Herrchen B, Gould J B, Nesbitt T S
Health Information Solutions, Menlo Park, California, USA.
Comput Biomed Res. 1997 Aug;30(4):290-305. doi: 10.1006/cbmr.1997.1448.
A methodology for linking vital statistics linked birth/death data and hospital discharge data is described. The resulting data set combines information on a neonate's sociodemographic characteristics, prenatal care, and mortality aspects and connects it to detailed health outcome and resource utilization data, thus establishing an extensive database for epidemiological studies.

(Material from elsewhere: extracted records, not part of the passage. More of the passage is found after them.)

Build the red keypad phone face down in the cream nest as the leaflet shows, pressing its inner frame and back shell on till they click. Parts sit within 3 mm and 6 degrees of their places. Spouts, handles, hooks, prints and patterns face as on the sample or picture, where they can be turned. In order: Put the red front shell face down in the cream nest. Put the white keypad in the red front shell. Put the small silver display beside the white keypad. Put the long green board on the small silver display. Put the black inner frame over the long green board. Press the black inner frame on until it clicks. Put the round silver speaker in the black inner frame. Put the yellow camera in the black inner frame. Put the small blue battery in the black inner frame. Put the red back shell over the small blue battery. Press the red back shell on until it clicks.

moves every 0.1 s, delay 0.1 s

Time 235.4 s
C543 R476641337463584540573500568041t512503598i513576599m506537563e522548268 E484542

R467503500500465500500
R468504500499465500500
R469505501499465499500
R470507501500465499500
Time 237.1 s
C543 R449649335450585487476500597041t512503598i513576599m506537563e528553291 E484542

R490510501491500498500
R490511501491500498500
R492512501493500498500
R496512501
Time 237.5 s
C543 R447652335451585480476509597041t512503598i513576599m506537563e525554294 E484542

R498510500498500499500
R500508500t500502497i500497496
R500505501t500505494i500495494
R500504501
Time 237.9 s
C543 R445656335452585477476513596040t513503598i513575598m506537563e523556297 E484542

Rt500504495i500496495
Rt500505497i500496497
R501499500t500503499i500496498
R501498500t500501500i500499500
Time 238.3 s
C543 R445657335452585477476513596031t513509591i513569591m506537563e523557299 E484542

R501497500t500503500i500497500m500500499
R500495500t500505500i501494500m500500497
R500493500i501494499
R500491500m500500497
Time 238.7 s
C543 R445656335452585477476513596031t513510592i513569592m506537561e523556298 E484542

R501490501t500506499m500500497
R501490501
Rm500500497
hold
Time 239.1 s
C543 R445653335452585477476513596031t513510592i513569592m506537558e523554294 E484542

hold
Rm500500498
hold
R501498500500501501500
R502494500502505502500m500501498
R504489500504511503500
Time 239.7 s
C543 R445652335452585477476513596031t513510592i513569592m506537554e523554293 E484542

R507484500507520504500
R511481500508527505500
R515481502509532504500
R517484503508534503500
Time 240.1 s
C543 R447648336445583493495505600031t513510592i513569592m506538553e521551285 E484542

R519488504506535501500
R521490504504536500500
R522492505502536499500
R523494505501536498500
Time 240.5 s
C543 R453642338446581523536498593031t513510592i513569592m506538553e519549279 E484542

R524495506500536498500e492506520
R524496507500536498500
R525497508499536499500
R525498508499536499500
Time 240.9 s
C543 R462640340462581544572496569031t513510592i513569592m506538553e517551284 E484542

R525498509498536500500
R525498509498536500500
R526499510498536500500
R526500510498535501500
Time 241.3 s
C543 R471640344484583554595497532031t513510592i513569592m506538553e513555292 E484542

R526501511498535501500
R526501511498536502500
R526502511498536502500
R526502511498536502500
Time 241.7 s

In the absence of a universal identifier common to both databases, our linkage strategy relied on using a virtual identifier based on variables common to both data sets. In the case of multiple incidences of the same virtual identifier we used secondary health status information to optimize the likelihood of linking low birth weight or premature infants in one database to infants of similar health status in the other while randomizing cases in which no secondary information was present. Applying our method to the 1992 California birth cohort, we could link 563,114 out of 571,189 eligible births (98.59%). Of these links, 91.2% were established on the basis of unique virtual identifiers. The link was internally consistent and no bias was evident when comparing variable distributions for all single live births in the vital statistics linked birth/death file and linked births in the linked vital statistics linked birth/death and hospital discharge file. Multiple imputation techniques showed that the prediction error incurred by randomization was negligible. Even though computationally intensive, our method for linking the vital statistics linked birth/death file and the hospital discharge file appeared to be effective. However, it is important to be aware of the limitations of the resulting data set, in particular the fact that it cannot be used for tracking individual cases. The method provides a database suitable for a variety of perinatal epidemiological analyses, such as descriptive studies of disease distribution in neonates, studies of the geographic distribution of disease, and studies of the relationship between risk and outcome.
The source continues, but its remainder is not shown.